Graduate Admissions

Dance/Movement Therapy & Counseling Student Spotlight

DMT Student Megan Hall


Megan Hall

I always knew this was what I wanted to do, and now at Columbia I’m getting the chance to do it.

There is a certain grace to dancers in all their movements, even plopping onto a coffee shop couch shows the awareness Megan Hall, a second year grad student in the Dance/Movement Therapy program at Columbia, has about her body. It started when she began attending dance lessons at the age of nine. 

“There were a lot of sequins and jazz hands in the beginning,” she says, laughing. “And, of course, I was in the Nutcracker: I was a snowflake and a flower.”

At age 14, Megan figured out she wanted to share her love of dance as a means of expression with others.  It was career day at Megan’s school and she spoke with the dance department at University of Kansas. “The secretary [of the program] mentioned someone with the title of movement analyst, and I immediately was intrigued,” Megan says. “I never even got to speak with that person, but I realized that there was the possibility of a career in dance.”
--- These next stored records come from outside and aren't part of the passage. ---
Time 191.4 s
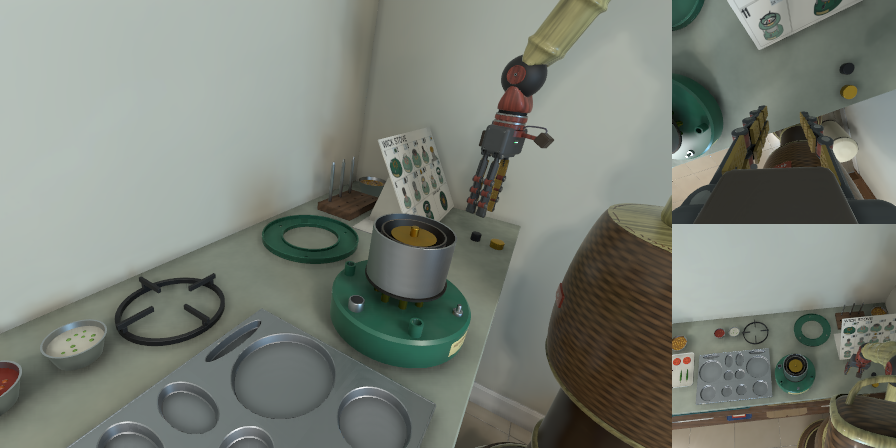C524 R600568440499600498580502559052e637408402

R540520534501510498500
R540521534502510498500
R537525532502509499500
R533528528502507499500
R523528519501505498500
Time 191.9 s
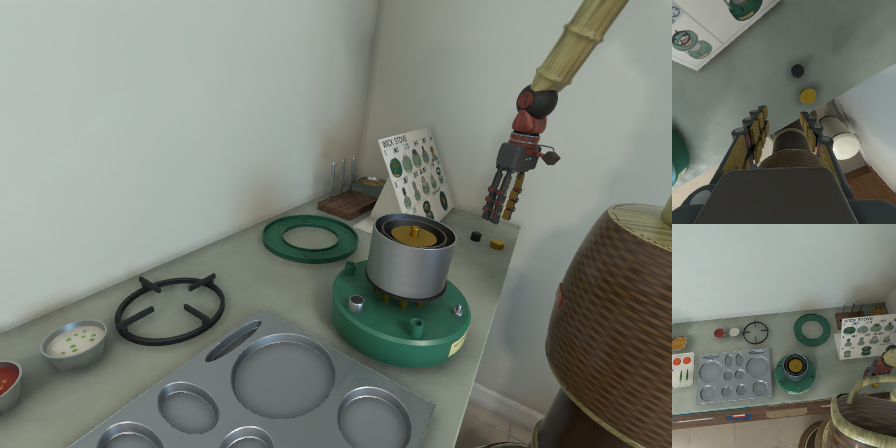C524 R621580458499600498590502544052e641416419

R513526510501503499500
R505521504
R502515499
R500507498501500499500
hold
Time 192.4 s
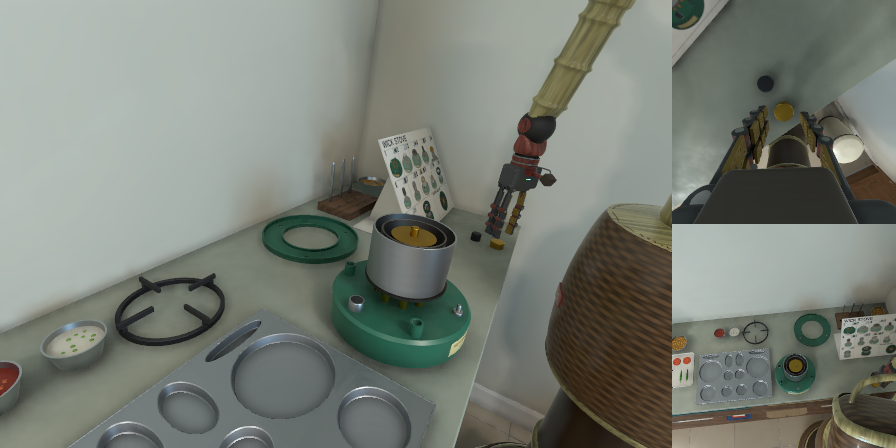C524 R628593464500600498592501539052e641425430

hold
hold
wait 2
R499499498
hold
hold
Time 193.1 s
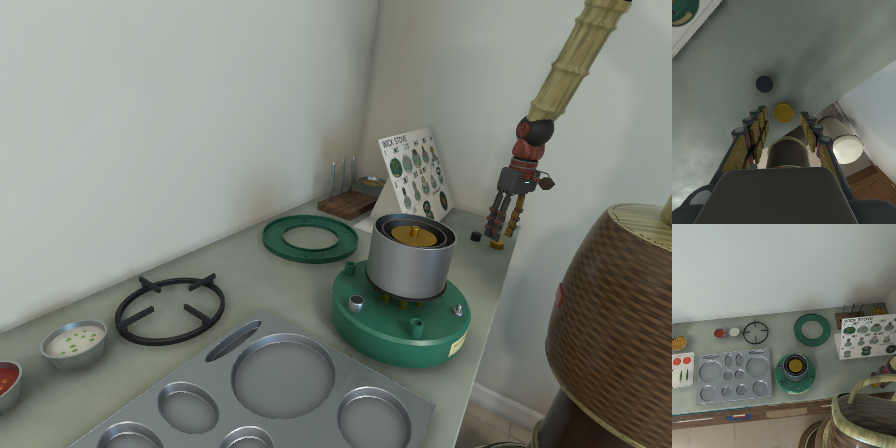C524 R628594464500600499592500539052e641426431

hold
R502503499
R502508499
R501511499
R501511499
She stayed with the idea all through high school, and began researching colleges. After scouring the American Dance Therapy Association’s website for accredited schools, Megan found Columbia, one of only six approved programs. “I knew I wanted to go there, but I wanted to get a psychology background to deepen my knowledge.” With that in mind, Megan headed to Knox College, a liberal arts school in Galesburg, IL, where she majored in psychology and minored in dance.

“The dance program at Knox started out really small,” she says. “But by the time I graduated, it had tripled in size.” Emboldened by the growing popularity of dance, she began looking at grad schools. “I applied to a few other schools, but I picked Columbia because of the dance world connections of the school and the city.”

I applied to a few other schools, but I picked Columbia because of the dance world connections of the school and the city.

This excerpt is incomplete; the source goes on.